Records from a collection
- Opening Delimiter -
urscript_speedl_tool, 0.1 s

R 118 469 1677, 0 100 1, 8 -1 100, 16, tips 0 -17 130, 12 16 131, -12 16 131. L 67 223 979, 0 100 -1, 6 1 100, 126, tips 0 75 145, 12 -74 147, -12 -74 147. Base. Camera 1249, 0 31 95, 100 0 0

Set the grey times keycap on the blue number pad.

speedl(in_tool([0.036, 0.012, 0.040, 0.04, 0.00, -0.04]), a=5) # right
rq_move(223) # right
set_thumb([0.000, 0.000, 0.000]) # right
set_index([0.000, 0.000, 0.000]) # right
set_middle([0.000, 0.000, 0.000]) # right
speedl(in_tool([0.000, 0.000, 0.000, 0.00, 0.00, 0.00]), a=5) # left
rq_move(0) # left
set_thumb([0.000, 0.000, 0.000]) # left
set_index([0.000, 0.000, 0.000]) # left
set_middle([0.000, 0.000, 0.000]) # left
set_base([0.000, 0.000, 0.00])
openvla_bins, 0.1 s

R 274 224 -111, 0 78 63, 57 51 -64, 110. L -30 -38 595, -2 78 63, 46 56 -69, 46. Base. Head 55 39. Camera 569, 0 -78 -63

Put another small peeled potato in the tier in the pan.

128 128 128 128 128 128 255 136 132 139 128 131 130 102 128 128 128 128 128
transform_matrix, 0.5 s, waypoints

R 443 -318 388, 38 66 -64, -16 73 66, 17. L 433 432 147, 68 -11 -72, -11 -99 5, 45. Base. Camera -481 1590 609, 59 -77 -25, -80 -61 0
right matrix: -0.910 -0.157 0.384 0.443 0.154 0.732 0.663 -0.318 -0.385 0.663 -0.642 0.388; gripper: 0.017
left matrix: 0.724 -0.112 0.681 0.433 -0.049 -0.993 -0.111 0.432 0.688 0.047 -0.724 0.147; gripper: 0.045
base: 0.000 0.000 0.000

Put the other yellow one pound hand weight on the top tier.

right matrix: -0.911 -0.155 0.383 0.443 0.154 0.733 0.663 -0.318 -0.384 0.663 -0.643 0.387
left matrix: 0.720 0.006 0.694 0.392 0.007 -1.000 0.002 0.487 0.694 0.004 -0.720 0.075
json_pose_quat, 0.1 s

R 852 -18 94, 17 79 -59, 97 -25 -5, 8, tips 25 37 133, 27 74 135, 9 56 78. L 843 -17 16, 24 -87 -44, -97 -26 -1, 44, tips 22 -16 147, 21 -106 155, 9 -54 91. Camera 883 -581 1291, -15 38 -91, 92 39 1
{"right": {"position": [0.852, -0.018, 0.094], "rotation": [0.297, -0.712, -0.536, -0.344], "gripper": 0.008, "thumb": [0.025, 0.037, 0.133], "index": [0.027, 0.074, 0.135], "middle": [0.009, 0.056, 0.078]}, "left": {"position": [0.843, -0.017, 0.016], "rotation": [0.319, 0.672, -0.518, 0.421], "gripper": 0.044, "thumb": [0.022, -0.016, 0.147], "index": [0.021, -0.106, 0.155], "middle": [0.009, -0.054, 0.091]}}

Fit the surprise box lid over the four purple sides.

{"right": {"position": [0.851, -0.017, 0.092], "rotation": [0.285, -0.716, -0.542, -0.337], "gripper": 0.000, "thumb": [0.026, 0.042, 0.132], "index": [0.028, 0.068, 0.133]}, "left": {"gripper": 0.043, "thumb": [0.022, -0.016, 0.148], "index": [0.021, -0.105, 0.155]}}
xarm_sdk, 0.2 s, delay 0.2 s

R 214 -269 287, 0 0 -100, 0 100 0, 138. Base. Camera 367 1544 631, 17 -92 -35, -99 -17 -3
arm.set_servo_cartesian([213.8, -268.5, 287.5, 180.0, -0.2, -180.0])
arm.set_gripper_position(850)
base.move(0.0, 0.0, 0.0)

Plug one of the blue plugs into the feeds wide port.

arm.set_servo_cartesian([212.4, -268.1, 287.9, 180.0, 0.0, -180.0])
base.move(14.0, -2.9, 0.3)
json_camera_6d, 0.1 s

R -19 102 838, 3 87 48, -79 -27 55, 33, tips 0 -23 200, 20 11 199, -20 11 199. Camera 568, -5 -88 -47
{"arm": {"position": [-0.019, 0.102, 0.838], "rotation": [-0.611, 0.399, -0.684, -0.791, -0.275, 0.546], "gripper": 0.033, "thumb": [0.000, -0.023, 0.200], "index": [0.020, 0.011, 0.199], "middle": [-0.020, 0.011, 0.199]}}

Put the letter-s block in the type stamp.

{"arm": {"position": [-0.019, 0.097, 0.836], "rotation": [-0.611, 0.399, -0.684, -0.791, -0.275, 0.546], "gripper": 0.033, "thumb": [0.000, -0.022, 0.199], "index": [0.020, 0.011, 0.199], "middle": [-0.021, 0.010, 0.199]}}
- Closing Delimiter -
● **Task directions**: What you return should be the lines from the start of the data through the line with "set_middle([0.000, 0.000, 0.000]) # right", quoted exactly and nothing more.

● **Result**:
urscript_speedl_tool, 0.1 s

R 118 469 1677, 0 100 1, 8 -1 100, 16, tips 0 -17 130, 12 16 131, -12 16 131. L 67 223 979, 0 100 -1, 6 1 100, 126, tips 0 75 145, 12 -74 147, -12 -74 147. Base. Camera 1249, 0 31 95, 100 0 0

Set the grey times keycap on the blue number pad.

speedl(in_tool([0.036, 0.012, 0.040, 0.04, 0.00, -0.04]), a=5) # right
rq_move(223) # right
set_thumb([0.000, 0.000, 0.000]) # right
set_index([0.000, 0.000, 0.000]) # right
set_middle([0.000, 0.000, 0.000]) # right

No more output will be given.